Does not prove: The MDX cites MANAGE-4.2 as naming "tools that assist human reviewers" specifically; the actual MANAGE-4.2 heading is about continual improvements via stakeholder engagement, and MG-4.2-003 addresses stakeholder comprehension broadly rather than HITL reviewer tooling specifically. The connection is conceptually valid but the section attribution is approximate.
Madaan et al. 2023 — Self-Refine: Iterative Refinement with Self-Feedback
Abstract
"Like humans, large language models (LLMs) do not always generate the best output on their first try. Motivated by how humans refine their written text, we introduce Self-Refine, an approach for improving initial outputs from LLMs through iterative feedback and refinement."

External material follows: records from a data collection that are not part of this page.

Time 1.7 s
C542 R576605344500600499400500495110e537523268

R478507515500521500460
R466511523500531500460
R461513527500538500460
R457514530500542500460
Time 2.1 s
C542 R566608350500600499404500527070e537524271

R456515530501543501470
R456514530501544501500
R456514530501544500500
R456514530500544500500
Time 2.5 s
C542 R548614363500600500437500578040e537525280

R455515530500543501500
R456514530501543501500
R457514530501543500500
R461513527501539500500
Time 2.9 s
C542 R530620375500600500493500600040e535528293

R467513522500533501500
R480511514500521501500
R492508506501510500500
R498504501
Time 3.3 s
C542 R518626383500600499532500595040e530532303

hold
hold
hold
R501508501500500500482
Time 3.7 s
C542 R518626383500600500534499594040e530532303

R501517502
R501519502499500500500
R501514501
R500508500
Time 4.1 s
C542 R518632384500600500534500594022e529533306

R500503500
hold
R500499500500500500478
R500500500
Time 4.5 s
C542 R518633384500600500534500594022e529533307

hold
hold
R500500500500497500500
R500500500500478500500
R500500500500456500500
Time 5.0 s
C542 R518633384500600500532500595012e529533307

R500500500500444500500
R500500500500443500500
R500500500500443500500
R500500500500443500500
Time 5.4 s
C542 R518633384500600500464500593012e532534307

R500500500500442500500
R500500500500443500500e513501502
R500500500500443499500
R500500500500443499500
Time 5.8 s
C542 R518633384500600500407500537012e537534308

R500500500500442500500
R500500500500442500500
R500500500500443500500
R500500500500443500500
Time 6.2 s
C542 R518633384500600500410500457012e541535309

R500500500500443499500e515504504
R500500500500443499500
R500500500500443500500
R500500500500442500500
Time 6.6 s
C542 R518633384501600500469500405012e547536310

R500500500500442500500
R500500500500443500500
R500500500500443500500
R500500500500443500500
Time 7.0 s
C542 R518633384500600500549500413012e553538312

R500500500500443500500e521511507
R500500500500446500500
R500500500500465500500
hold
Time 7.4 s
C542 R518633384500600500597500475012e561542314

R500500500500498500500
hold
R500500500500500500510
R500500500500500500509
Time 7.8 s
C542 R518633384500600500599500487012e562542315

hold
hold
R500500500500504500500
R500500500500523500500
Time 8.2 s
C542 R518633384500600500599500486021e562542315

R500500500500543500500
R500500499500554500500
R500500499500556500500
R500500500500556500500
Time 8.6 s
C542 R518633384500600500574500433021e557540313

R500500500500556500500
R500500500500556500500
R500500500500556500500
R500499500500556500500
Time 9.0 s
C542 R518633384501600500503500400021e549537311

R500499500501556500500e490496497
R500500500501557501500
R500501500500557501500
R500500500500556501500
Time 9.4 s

Supports: Demonstrates that critique and feedback passes improve LLM output quality — the academic foundation for using a second model pass (the summariser) to produce a higher-quality, more accurate representation of the agent's decision than the agent's raw output alone.
Does not prove: Self-Refine uses the same model as generator and critic; it does not use a separately-prompted independent model. The MDX's claim that this paper provides evidence for "independent critique" is an overstatement — the paper demonstrates iterative refinement with self-feedback, not independence across model instances. The independence constraint in m-decision-summary is not supported by this paper directly.